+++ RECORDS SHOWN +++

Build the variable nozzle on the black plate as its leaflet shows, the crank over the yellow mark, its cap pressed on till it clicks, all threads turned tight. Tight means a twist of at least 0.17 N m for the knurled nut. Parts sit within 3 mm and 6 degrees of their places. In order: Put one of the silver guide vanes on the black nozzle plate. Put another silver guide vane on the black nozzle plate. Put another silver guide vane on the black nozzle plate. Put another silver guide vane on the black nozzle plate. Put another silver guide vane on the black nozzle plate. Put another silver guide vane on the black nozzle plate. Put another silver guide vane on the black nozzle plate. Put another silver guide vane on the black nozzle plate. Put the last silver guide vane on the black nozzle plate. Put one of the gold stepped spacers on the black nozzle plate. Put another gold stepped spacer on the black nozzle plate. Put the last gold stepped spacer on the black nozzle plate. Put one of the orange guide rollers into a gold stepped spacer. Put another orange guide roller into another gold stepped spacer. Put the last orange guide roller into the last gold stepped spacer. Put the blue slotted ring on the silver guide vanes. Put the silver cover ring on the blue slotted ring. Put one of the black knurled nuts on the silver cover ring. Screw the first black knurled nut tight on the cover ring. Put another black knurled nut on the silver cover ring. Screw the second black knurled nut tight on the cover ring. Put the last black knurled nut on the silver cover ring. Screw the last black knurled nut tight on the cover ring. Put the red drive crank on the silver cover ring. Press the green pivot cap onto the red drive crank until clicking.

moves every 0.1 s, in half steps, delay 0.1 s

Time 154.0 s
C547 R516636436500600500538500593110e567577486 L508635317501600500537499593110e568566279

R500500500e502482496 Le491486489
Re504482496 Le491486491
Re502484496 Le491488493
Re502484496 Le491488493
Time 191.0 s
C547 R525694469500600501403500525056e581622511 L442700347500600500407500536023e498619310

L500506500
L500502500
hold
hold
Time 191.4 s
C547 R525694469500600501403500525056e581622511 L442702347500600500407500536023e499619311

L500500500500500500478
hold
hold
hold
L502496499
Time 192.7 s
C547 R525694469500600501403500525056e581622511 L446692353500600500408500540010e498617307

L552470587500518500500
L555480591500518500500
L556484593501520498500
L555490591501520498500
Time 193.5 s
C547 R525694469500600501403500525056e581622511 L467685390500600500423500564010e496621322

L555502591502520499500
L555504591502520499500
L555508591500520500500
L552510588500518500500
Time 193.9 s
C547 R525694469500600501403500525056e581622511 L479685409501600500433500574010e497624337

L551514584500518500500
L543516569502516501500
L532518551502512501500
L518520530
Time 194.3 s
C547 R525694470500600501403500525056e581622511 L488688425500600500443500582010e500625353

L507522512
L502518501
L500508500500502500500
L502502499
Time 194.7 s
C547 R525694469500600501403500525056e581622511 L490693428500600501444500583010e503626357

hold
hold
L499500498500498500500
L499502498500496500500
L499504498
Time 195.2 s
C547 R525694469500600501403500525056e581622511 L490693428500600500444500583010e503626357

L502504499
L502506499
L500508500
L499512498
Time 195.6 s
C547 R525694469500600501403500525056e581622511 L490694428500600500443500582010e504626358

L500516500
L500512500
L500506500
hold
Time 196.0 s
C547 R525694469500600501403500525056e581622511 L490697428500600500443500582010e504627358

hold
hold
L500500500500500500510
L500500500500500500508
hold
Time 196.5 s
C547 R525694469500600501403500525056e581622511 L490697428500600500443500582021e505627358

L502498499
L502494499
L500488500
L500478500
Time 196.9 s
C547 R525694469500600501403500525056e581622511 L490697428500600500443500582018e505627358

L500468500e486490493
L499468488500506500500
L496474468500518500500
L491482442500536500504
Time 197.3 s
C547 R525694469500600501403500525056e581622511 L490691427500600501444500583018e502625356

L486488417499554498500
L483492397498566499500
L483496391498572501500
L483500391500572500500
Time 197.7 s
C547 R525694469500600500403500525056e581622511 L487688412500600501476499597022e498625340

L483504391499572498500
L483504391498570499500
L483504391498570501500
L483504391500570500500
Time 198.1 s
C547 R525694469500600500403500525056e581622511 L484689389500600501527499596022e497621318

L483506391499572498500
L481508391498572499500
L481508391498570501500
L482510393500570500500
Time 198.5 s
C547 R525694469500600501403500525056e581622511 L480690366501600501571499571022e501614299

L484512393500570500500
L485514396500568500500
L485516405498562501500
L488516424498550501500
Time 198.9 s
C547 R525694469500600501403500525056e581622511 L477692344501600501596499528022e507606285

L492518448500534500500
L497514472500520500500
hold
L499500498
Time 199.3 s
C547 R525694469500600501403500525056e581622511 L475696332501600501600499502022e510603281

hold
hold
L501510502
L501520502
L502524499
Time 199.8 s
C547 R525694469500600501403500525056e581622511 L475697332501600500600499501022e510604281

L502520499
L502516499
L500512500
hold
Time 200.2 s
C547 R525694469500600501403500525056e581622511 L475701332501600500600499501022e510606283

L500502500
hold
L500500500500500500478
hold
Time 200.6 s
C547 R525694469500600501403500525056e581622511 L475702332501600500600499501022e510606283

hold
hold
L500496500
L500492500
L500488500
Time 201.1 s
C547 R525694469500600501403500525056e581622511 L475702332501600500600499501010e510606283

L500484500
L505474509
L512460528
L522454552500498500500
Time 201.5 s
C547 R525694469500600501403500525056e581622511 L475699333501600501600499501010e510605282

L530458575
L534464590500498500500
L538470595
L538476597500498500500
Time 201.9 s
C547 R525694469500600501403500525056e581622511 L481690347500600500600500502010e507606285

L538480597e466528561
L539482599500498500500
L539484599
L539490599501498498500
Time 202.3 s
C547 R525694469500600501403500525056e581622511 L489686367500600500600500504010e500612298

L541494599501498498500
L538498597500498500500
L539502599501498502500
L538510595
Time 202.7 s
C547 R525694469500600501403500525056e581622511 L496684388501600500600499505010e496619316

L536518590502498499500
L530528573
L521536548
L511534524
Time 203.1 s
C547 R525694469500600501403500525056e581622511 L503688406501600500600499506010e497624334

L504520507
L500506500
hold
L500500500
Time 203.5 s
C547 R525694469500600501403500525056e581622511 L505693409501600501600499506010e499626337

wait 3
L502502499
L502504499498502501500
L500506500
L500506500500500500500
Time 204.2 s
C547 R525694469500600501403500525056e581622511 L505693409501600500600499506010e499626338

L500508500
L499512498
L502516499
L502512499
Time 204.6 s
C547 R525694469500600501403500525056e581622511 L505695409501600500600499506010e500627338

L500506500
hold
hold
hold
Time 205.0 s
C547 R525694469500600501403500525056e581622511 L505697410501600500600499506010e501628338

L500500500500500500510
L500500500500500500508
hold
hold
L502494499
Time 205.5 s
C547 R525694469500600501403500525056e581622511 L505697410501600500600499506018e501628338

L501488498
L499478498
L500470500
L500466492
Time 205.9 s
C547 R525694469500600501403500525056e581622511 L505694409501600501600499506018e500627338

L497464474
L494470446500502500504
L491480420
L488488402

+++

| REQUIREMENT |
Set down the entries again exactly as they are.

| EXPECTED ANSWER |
Build the variable nozzle on the black plate as its leaflet shows, the crank over the yellow mark, its cap pressed on till it clicks, all threads turned tight. Tight means a twist of at least 0.17 N m for the knurled nut. Parts sit within 3 mm and 6 degrees of their places. In order: Put one of the silver guide vanes on the black nozzle plate. Put another silver guide vane on the black nozzle plate. Put another silver guide vane on the black nozzle plate. Put another silver guide vane on the black nozzle plate. Put another silver guide vane on the black nozzle plate. Put another silver guide vane on the black nozzle plate. Put another silver guide vane on the black nozzle plate. Put another silver guide vane on the black nozzle plate. Put the last silver guide vane on the black nozzle plate. Put one of the gold stepped spacers on the black nozzle plate. Put another gold stepped spacer on the black nozzle plate. Put the last gold stepped spacer on the black nozzle plate. Put one of the orange guide rollers into a gold stepped spacer. Put another orange guide roller into another gold stepped spacer. Put the last orange guide roller into the last gold stepped spacer. Put the blue slotted ring on the silver guide vanes. Put the silver cover ring on the blue slotted ring. Put one of the black knurled nuts on the silver cover ring. Screw the first black knurled nut tight on the cover ring. Put another black knurled nut on the silver cover ring. Screw the second black knurled nut tight on the cover ring. Put the last black knurled nut on the silver cover ring. Screw the last black knurled nut tight on the cover ring. Put the red drive crank on the silver cover ring. Press the green pivot cap onto the red drive crank until clicking.

moves every 0.1 s, in half steps, delay 0.1 s

Time 154.0 s
C547 R516636436500600500538500593110e567577486 L508635317501600500537499593110e568566279

R500500500e502482496 Le491486489
Re504482496 Le491486491
Re502484496 Le491488493
Re502484496 Le491488493
Time 191.0 s
C547 R525694469500600501403500525056e581622511 L442700347500600500407500536023e498619310

L500506500
L500502500
hold
hold
Time 191.4 s
C547 R525694469500600501403500525056e581622511 L442702347500600500407500536023e499619311

L500500500500500500478
hold
hold
hold
L502496499
Time 192.7 s
C547 R525694469500600501403500525056e581622511 L446692353500600500408500540010e498617307

L552470587500518500500
L555480591500518500500
L556484593501520498500
L555490591501520498500
Time 193.5 s
C547 R525694469500600501403500525056e581622511 L467685390500600500423500564010e496621322

L555502591502520499500
L555504591502520499500
L555508591500520500500
L552510588500518500500
Time 193.9 s
C547 R525694469500600501403500525056e581622511 L479685409501600500433500574010e497624337

L551514584500518500500
L543516569502516501500
L532518551502512501500
L518520530
Time 194.3 s
C547 R525694470500600501403500525056e581622511 L488688425500600500443500582010e500625353

L507522512
L502518501
L500508500500502500500
L502502499
Time 194.7 s
C547 R525694469500600501403500525056e581622511 L490693428500600501444500583010e503626357

hold
hold
L499500498500498500500
L499502498500496500500
L499504498
Time 195.2 s
C547 R525694469500600501403500525056e581622511 L490693428500600500444500583010e503626357

L502504499
L502506499
L500508500
L499512498
Time 195.6 s
C547 R525694469500600501403500525056e581622511 L490694428500600500443500582010e504626358

L500516500
L500512500
L500506500
hold
Time 196.0 s
C547 R525694469500600501403500525056e581622511 L490697428500600500443500582010e504627358

hold
hold
L500500500500500500510
L500500500500500500508
hold
Time 196.5 s
C547 R525694469500600501403500525056e581622511 L490697428500600500443500582021e505627358

L502498499
L502494499
L500488500
L500478500
Time 196.9 s
C547 R525694469500600501403500525056e581622511 L490697428500600500443500582018e505627358

L500468500e486490493
L499468488500506500500
L496474468500518500500
L491482442500536500504
Time 197.3 s
C547 R525694469500600501403500525056e581622511 L490691427500600501444500583018e502625356

L486488417499554498500
L483492397498566499500
L483496391498572501500
L483500391500572500500
Time 197.7 s
C547 R525694469500600500403500525056e581622511 L487688412500600501476499597022e498625340

L483504391499572498500
L483504391498570499500
L483504391498570501500
L483504391500570500500
Time 198.1 s
C547 R525694469500600500403500525056e581622511 L484689389500600501527499596022e497621318

L483506391499572498500
L481508391498572499500
L481508391498570501500
L482510393500570500500
Time 198.5 s
C547 R525694469500600501403500525056e581622511 L480690366501600501571499571022e501614299

L484512393500570500500
L485514396500568500500
L485516405498562501500
L488516424498550501500
Time 198.9 s
C547 R525694469500600501403500525056e581622511 L477692344501600501596499528022e507606285

L492518448500534500500
L497514472500520500500
hold
L499500498
Time 199.3 s
C547 R525694469500600501403500525056e581622511 L475696332501600501600499502022e510603281

hold
hold
L501510502
L501520502
L502524499
Time 199.8 s
C547 R525694469500600501403500525056e581622511 L475697332501600500600499501022e510604281

L502520499
L502516499
L500512500
hold
Time 200.2 s
C547 R525694469500600501403500525056e581622511 L475701332501600500600499501022e510606283

L500502500
hold
L500500500500500500478
hold
Time 200.6 s
C547 R525694469500600501403500525056e581622511 L475702332501600500600499501022e510606283

hold
hold
L500496500
L500492500
L500488500
Time 201.1 s
C547 R525694469500600501403500525056e581622511 L475702332501600500600499501010e510606283

L500484500
L505474509
L512460528
L522454552500498500500
Time 201.5 s
C547 R525694469500600501403500525056e581622511 L475699333501600501600499501010e510605282

L530458575
L534464590500498500500
L538470595
L538476597500498500500
Time 201.9 s
C547 R525694469500600501403500525056e581622511 L481690347500600500600500502010e507606285

L538480597e466528561
L539482599500498500500
L539484599
L539490599501498498500
Time 202.3 s
C547 R525694469500600501403500525056e581622511 L489686367500600500600500504010e500612298

L541494599501498498500
L538498597500498500500
L539502599501498502500
L538510595
Time 202.7 s
C547 R525694469500600501403500525056e581622511 L496684388501600500600499505010e496619316

L536518590502498499500
L530528573
L521536548
L511534524
Time 203.1 s
C547 R525694469500600501403500525056e581622511 L503688406501600500600499506010e497624334

L504520507
L500506500
hold
L500500500
Time 203.5 s
C547 R525694469500600501403500525056e581622511 L505693409501600501600499506010e499626337

wait 3
L502502499
L502504499498502501500
L500506500
L500506500500500500500
Time 204.2 s
C547 R525694469500600501403500525056e581622511 L505693409501600500600499506010e499626338

L500508500
L499512498
L502516499
L502512499
Time 204.6 s
C547 R525694469500600501403500525056e581622511 L505695409501600500600499506010e500627338

L500506500
hold
hold
hold
Time 205.0 s
C547 R525694469500600501403500525056e581622511 L505697410501600500600499506010e501628338

L500500500500500500510
L500500500500500500508
hold
hold
L502494499
Time 205.5 s
C547 R525694469500600501403500525056e581622511 L505697410501600500600499506018e501628338

L501488498
L499478498
L500470500
L500466492
Time 205.9 s
C547 R525694469500600501403500525056e581622511 L505694409501600501600499506018e500627338

L497464474
L494470446500502500504
L491480420
L488488402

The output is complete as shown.